Imputing missing values...
--> Dropping 2 samples for containing more than 3 missing values.
--> Imputing 124 missing values with median (13.38) in column mean radius.
--> Imputing 127 missing values with median (18.87) in column mean texture.
--> Imputing 137 missing values with median (86.54) in column mean perimeter.
--> Imputing 134 missing values with median (561.3) in column mean area.
>>> print(X)
mean radius mean texture mean perimeter mean area mean smoothness mean compactness mean concavity mean concave points mean symmetry ... worst texture worst perimeter worst area worst smoothness worst compactness worst concavity worst concave points worst symmetry worst fractal dimension
0 13.38 10.380 122.800 1001.0 0.11840 0.27760 0.30010 0.14710 0.2419 ... 17.33 184.60 2019.0 0.16220 0.66560 0.7119 0.2654 0.4601 0.11890
1 20.57 17.770 86.545 561.3 0.08474 0.07864 0.08690 0.07017 0.1812 ... 23.41 158.80 1956.0 0.12380 0.18660 0.2416 0.1860 0.2750 0.08902
2 19.69 21.250 130.000 1203.0 0.10960 0.15990 0.19740 0.12790 0.2069 ... 25.53 152.50 1709.0 0.14440 0.42450 0.4504 0.2430 0.3613 0.08758
3 11.42 20.380 77.580 386.1 0.14250 0.28390 0.24140 0.10520 0.2597 ... 26.50 98.87 567.7 0.20980 0.86630 0.6869 0.2575 0.6638 0.17300
4 13.38 14.340 135.100 1297.0 0.10030 0.13280 0.19800 0.10430 0.1809 ... 16.67 152.20 1575.0 0.13740 0.20500 0.4000 0.1625 0.2364 0.07678
.. ... ... ... ... ... ... ... ... ... ... ... ... ... ... ... ... ... ... ...

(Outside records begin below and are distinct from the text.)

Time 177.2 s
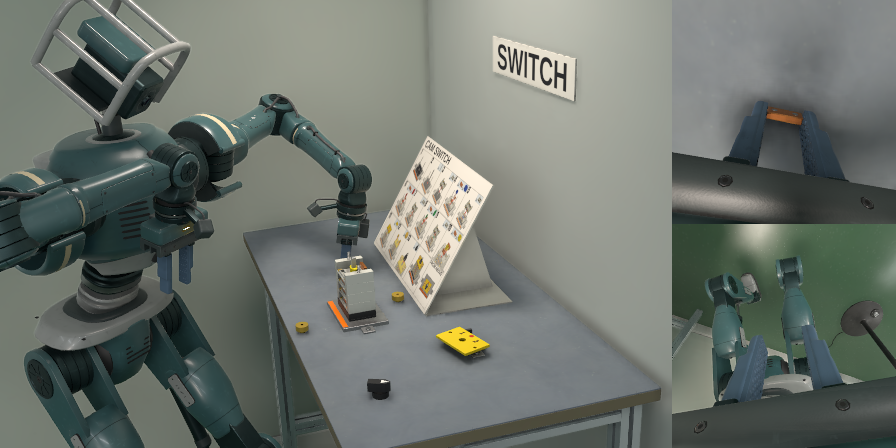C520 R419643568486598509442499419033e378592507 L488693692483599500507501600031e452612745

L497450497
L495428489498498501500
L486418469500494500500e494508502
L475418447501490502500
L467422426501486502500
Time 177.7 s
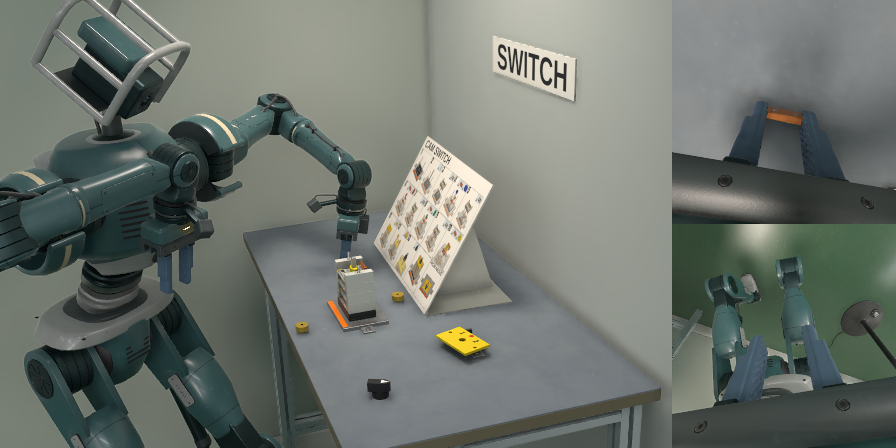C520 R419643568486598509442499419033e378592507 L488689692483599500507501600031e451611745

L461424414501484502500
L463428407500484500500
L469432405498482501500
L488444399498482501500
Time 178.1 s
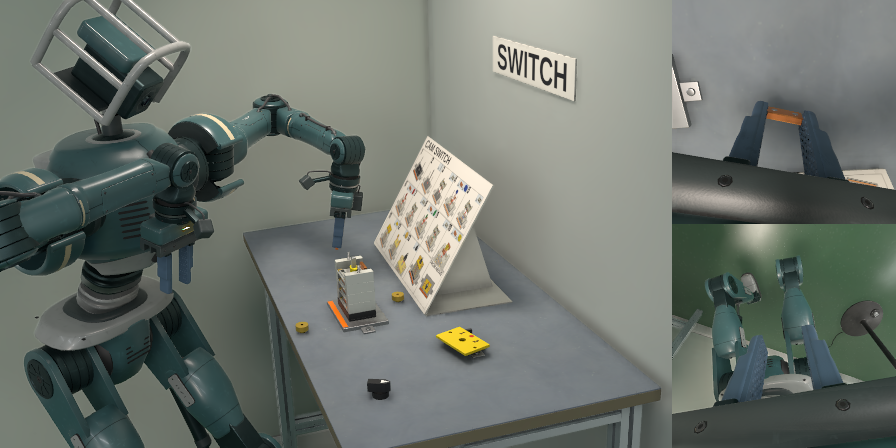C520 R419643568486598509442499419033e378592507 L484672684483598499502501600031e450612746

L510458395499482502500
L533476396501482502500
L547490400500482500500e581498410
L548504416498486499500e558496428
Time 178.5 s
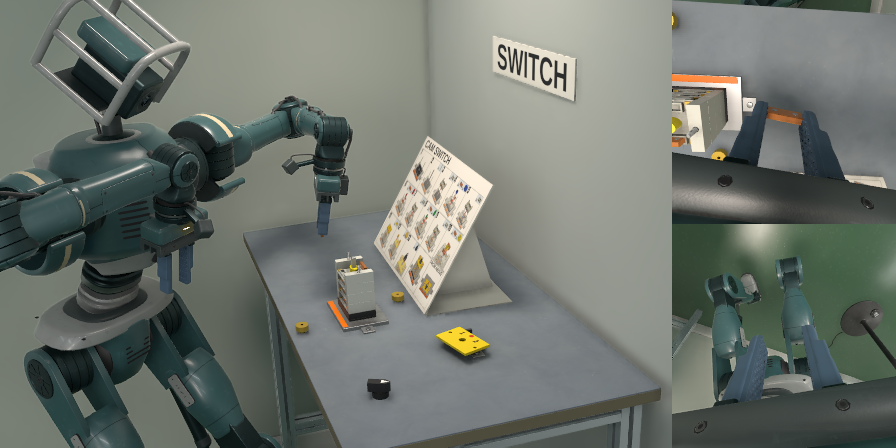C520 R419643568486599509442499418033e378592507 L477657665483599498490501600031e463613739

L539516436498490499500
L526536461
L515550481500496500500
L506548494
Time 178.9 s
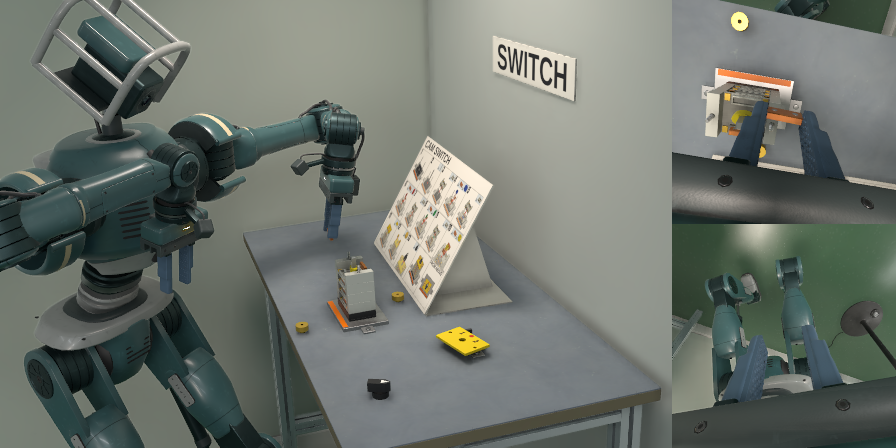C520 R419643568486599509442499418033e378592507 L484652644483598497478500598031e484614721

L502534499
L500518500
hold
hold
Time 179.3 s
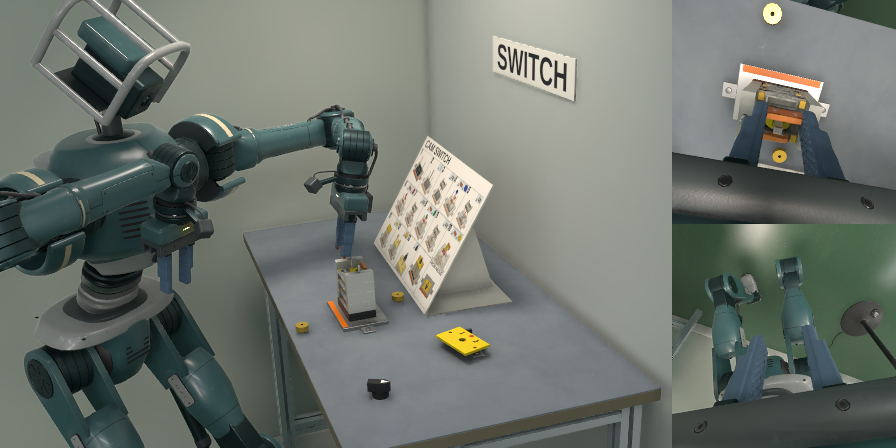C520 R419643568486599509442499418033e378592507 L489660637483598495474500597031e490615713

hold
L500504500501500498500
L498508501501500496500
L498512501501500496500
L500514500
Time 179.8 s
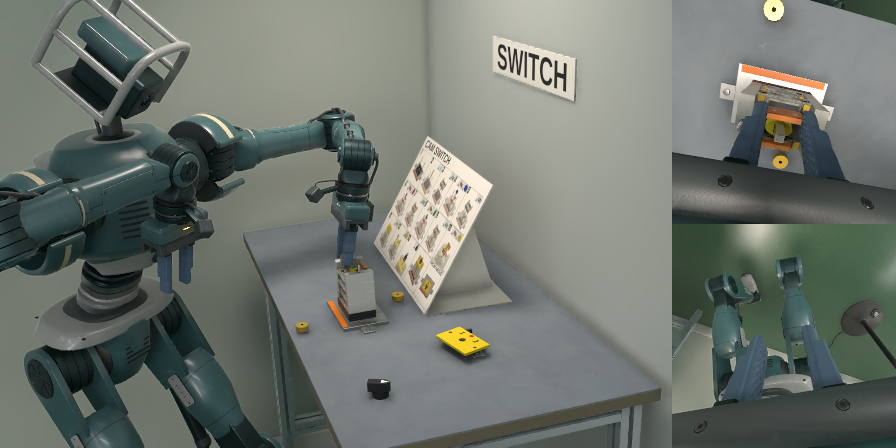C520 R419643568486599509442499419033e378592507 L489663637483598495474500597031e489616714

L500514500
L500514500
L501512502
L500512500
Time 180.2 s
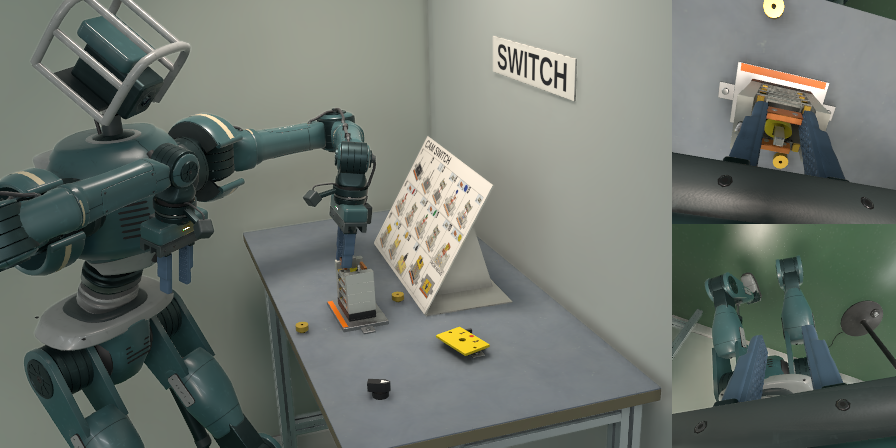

564 21.56 22.390 86.545 561.3 0.11100 0.11590 0.24390 0.13890 0.1726 ... 26.40 166.10 2027.0 0.14100 0.21130 0.4107 0.2216 0.2060 0.07115
565 20.13 18.865 131.200 1261.0 0.09780 0.10340 0.14400 0.09791 0.1752 ... 38.25 155.00 1731.0 0.11660 0.19220 0.3215 0.1628 0.2572 0.06637
566 13.38 28.080 86.545 561.3 0.08455 0.10230 0.09251 0.05302 0.1590 ... 34.12 126.70 1124.0 0.11390 0.30940 0.3403 0.1418 0.2218 0.07820
567 20.60 29.330 140.100 1265.0 0.11780 0.27700 0.35140 0.15200 0.2397 ... 39.42 184.60 1821.0 0.16500 0.86810 0.9387 0.2650 0.4087 0.12400
568 13.38 24.540 47.920 181.0 0.05263 0.04362 0.00000 0.00000 0.1587 ... 30.37 59.16 268.6 0.08996 0.06444 0.0000 0.0000 0.2871 0.07039
[567 rows x 30 columns]
Methods
fit | Fit to data. |
fit_transform | Fit to data, then transform it. |
get_feature_names_out | Get output feature names for transformation. |
get_params | Get parameters for this estimator. |
inverse_transform | Do nothing. |
set_output | Set output container. |
set_params | Set the parameters of this estimator. |
transform | Impute the missing values. |
Fit to data.
Fit to data, then transform it.
Get output feature names for transformation.
Parameters |
input_features: sequence or None, default=None
Only used to validate feature names with the names seen in
fit .
|
Returns |
np.ndarray
Transformed feature names.
|
Get parameters for this estimator.
Parameters |
deep : bool, default=True
If True, will return the parameters for this estimator and
contained subobjects that are estimators.
|
Returns |
params : dict
Parameter names mapped to their values.
|
Do nothing.
Returns the input unchanged. Implemented for continuity of the API.
Set output container.
See sklearn's user guide on how to use the
set_output
API. See here a description
of the choices.
Set the parameters of this estimator.
Parameters |
**params : dict
Estimator parameters.
|
Returns |
self : estimator instance
Estimator instance.
|
Impute the missing values.
Note that leaving y=None can lead to inconsistencies in data length between X and y if rows are dropped during the transformation.